Paper
28 October 2006 A new fast edge-matching algorithm based on corner constraint and edge constraint
Haichao Li, Guangjun Zhang
Author Affiliations +
Abstract
Corners and edges are all important image features in many vision-based areas. Corners are more reliable than edges and much easier matched because of their sparseness, while edges contain richer scene structure-information more applicable of 3D recognition. A new fast and robust edge-matching algorithm based on matched corners is proposed. In the matching process, corner constraint and edge constraint are introduced. Firstly, the matched corners are used to guide the edge matching. How to use the previously matched corners to guide and constrain edge matching is presented. Furthermore, propagation idea is introduced to get matched edges. Secondly, edge constraint is proposed to limit the search area in several pixels, then epipolar constraint is also used to achieve the matched points, if necessary the correlation score will be utilized.
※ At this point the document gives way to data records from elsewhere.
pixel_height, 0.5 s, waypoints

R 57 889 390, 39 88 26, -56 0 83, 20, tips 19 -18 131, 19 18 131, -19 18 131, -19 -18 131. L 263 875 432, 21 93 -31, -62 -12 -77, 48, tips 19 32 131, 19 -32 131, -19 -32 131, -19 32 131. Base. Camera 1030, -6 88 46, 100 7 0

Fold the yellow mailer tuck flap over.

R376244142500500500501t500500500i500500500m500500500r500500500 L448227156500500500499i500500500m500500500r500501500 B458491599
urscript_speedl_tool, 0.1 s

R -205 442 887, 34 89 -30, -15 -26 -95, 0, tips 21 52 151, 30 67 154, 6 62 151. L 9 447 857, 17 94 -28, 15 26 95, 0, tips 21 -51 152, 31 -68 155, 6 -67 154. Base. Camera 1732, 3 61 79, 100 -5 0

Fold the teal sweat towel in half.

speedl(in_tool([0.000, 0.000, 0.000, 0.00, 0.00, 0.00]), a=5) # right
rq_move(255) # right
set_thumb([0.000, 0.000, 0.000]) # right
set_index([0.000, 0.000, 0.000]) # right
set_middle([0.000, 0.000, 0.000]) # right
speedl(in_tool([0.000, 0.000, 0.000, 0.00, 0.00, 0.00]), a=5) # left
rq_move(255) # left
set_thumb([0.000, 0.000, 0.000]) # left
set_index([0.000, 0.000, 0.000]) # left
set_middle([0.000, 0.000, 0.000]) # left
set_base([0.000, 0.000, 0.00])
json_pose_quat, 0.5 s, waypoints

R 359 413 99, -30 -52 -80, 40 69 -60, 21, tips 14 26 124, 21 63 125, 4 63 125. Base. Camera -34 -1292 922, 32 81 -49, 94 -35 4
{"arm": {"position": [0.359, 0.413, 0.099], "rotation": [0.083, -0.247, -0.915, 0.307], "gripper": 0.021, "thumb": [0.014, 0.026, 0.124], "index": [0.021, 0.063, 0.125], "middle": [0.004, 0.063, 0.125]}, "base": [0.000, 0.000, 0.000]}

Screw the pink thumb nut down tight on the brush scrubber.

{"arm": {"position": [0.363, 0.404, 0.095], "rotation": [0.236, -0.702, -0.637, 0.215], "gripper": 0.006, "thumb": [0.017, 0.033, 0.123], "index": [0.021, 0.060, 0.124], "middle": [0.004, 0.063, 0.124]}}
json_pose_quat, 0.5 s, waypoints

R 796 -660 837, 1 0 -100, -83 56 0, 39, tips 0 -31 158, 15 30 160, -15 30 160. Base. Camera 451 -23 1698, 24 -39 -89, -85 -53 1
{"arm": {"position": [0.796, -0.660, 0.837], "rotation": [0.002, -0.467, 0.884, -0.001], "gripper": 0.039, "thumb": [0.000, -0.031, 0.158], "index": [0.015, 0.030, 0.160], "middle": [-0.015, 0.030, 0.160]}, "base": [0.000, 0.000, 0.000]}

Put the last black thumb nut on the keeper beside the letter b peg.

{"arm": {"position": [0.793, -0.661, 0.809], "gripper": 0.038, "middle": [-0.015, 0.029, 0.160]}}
Numerous experiments with various real images clearly show that if the two images differences are not too severe, the benefit of integrating corner matches into the matching procedures is obvious, and the algorithm greatly improves the speed as well as the correct matching ratio to higher than 97%.
© (2006) COPYRIGHT Society of Photo-Optical Instrumentation Engineers (SPIE). Downloading of the abstract is permitted for personal use only.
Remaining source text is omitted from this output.